1 Shaun Gallagher (2017: cap. 4), nel ridurre l'atteggiamento intenzionale di Dennett a una forma di neo- comportamentismo, perché incapace a suo avviso di rendere conto di un'intenzionalità originale – nel senso di non attribuita dall'esterno –, sembra fare l'errore opposto di quanti, nello scorso capitolo, vedevamo considerare la teoria della coscienza di Dennett in indipendenza da quella del contenuto: Gallagher, qui, sta considerando la teoria del contenuto di Dennett in indipendenza da quella della coscienza.
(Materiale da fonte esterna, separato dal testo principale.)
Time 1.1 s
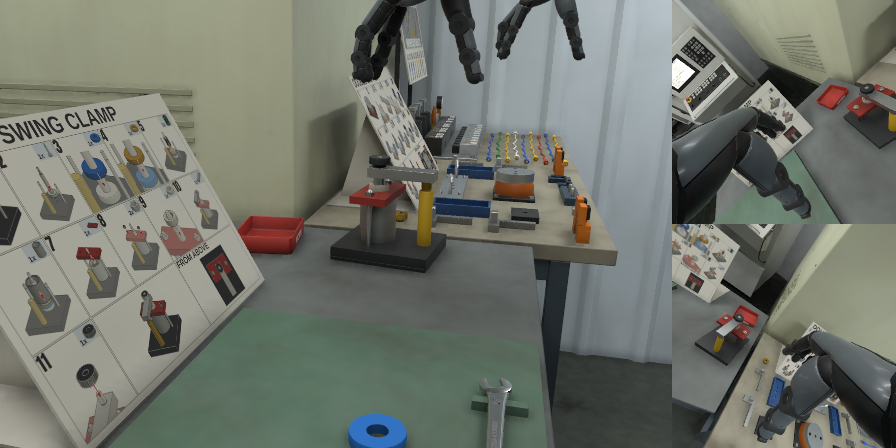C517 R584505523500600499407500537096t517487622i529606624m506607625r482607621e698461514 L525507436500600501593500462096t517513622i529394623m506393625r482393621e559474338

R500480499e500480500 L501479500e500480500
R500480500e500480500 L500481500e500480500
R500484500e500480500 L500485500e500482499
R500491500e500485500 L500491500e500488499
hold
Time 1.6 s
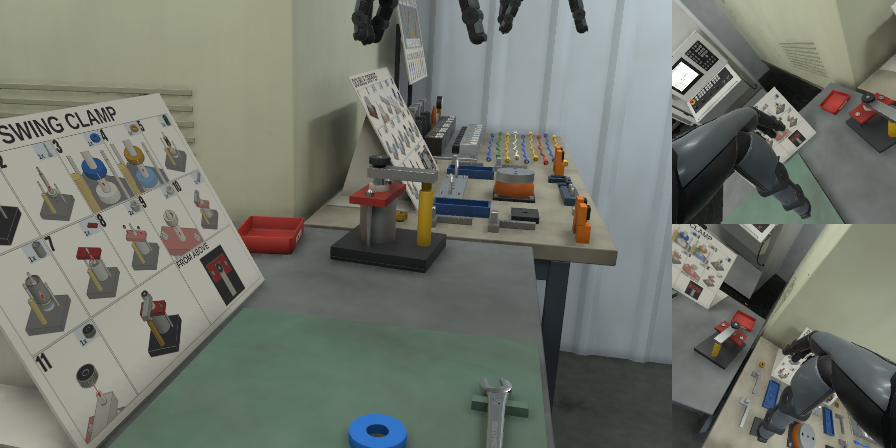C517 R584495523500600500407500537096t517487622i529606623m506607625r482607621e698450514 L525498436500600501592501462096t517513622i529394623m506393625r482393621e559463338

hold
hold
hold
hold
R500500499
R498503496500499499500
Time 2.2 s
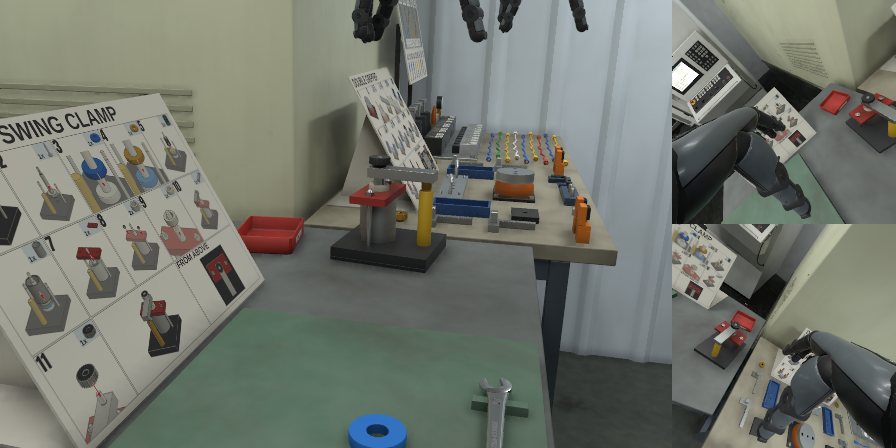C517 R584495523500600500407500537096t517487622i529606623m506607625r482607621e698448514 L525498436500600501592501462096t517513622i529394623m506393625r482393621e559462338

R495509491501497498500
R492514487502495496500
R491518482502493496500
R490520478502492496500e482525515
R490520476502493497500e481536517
Il che non significa, comunque, che Dennett rivendichi una qualche forma di intenzionalità originaria nel senso di non derivata (cfr. il chiamare in causa una Ur-Intenzionalità da parte di Hutto e Myin 2017), al contrario: vedi supra 3.2.5.

forse, esplicitamente o implicitamente, le leggi di Keplero e di Newton? Dennett, lo vedevamo, non avrebbe problemi a condividere con lui una risposta negativa a tale domanda, senza escludere però con questo che si possa parlare di contenuto: il sistema solare, infatti, può benissimo essere detto rappresentare tacitamente quelle leggi. Non diversamente in semiotica: il sistema solare e le equazioni dei fisici infatti, senza che il primo sia una rappresentazione esplicita o implicita delle seconde, stanno in una relazione di interpretanza tale per cui, sotto un certo rispetto, incarnano esattamente una stessa forma di relazione (cfr. Paolucci 2010: 4.11).
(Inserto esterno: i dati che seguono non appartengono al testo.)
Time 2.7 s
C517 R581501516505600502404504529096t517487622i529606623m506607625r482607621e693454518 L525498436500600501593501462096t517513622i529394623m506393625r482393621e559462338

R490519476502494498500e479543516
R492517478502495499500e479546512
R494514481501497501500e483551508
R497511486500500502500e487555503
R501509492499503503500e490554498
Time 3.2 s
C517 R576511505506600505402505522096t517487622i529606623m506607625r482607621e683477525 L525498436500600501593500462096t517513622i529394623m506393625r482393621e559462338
Non solo, data una simile problematica nozione di contenuto sono condotti a distinguere una varietà di contenuti che differiscono in natura – contenuto rappresentazionale vs fenomenico. Una distinzione che Dennett, così come la semiotica, non è costretto a fare. Non c'è niente di più, niente di sopravveniente rispetto alle molteplici discriminazioni, che sono poi altrettanti giudizi2,

continuamente compiute dal sistema cognitivo, e più o meno coscienti a seconda del peso politico che riusciranno a ottenere – in base a pregnanza biologica, salienza contestuale, storia individuale delle pertinenze, obiettivi della pratica in corso... Allo stesso modo, in Peirce, non c'è genere di cognizione, sensazioni ed emozioni comprese, che non sia riconducibile ad una medesima forma comune, quella dell'inferenza valida; e come vedevamo nel secondo capitolo il qualitativo era inteso differire soltanto in grado dal quantitativo, essendo nient'altro che una discriminazione meno fine, più binaria e discreta – da cui il riconoscimento di una maggiore sensibilità alla parte non cosciente della mente3.
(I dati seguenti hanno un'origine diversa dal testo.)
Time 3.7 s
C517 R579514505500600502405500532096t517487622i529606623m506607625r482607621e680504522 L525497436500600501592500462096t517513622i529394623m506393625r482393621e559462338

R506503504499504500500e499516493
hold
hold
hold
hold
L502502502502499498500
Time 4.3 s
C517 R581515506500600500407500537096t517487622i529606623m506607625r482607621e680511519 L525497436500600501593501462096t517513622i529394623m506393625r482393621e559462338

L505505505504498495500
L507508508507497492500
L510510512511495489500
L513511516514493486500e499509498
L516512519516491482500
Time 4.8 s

2 Cfr. CP 7.629: p. 374, “Telepathy and Perception”, 1903, traduzione mia: “Il giudizio percettivo, allora, non soddisfa abbastanza accuratamente la condizione di costringimento né quella di irrazionalità, come dovrebbe per aver giusto titolo ad essere considerato un prodotto della percezione. Ma le differenze sono così minuscole e così logicamente non importanti che converrà trascurarle. Forse mi si potrebbe dare il permesso di inventare il termine percipuum per includere sia il percetto che il giudizio percettivo”: il solo percetto, infatti, mancherebbe di quella categoria della Terzità che, come le altre due del resto, è necessaria al dispiegarsi di qualsivoglia esperienza.

3 Come già evidenziato nei due scorsi capitoli, le affinità tra teoria dennettiana e peirciana sono numerose: rispetto alla coscienza, in particolare, l'impossibilità di stabilire un punto o una linea d'arrivo che possa decidere in maniera assolutamente indipendente dalle disposizioni a reagire, dagli abiti che comporta, cosa è cosciente e cosa non lo è, corrisponde perfettamente al suo necessario svolgersi in un tempo tecnicamente continuo su cui vedevamo, in 2.3, insistere Peirce. E dato che, secondo Peirce, “Dire […] che il pensiero non può avvenire in un istante, ma richiede tempo, è un altro modo per dire che ogni pensiero dev'essere interpretato in un altro pensiero, ovvero che ogni pensiero è in segni” (CP 5.253: trad.